In distance and off-premises contracts, with the exception of contracts concluded at a public auction, there is a special regulation: the consumer will have the right to withdraw from the contract within a period of 14 calendar days without giving any reason and without incurring any costs other than as specified below. The withdrawal period shall expire after 14 calendar days from the date on which the consumer, or a third party other than the carrier and indicated by the consumer, acquires physical possession of the goods.
Duties of businesses selling to consumers
Are there any other obligations for art businesses selling to consumers?

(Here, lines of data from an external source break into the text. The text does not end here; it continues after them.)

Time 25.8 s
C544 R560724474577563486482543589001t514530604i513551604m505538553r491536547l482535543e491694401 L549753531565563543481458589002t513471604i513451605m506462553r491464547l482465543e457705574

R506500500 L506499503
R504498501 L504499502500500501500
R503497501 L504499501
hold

Public auctions are regulated in articles 56 to 61 of the Retail Trade Act, setting out the obligations of the auctioneer or auction house, the obligations of the owner of the goods being auctioned, the formal obligations, the relationship between the auction house and the bidders, the non-recoverability of any movable goods acquired in the public auction, and the joint and several liability of the auctioneer and the owner of the goods in the event of breach of the applicable disclosure obligations and in the event of defects in the goods (either as (i) misrepresentation of the auctioneer; (ii) error in the description of the features and characteristics of the good; or (iii) error in not noticing the defects).
There are special rules applicable to public auctions in venues specialised in precious objects or works of art (article 58 of the Retail Trade Act). The offer for sale in public auction must include an accurate description of the relevant goods, including a reference to whether the specified features are certain or merely estimated or assessed by an expert. In particular, where the object for sale in a public auction is an imitation, or an object that appears to be a precious object but in reality is not, the fact must be expressly disclosed in any notices and advertising published, as well as in any invitations to make bids. This obligation will also apply to the sale of precious objects or works of art that are offered to the public otherwise than in public auction.
A special statute, Law No. 43/2007 of 13 December 2007, will apply to the legal relations between the consumers and the businesses or professionals engaging in the sale of stamps, works of art, antiques, jewels and other goods, with the offer to return at a later stage, in one or several instalments, all or part of the purchase price settled by the consumer or an equivalent sum, with or without a provision for the appreciation of the amounts involved.
Lastly, distance and off-premises sales, where the purchaser is a consumer, are regulated by the applicable provisions of the Consumer Defence Act (articles 92-113). Contracts concluded by electronic means are governed by the rules on distance contracts and by Law No. 34/2002, on information society services and electronic commerce (article 23).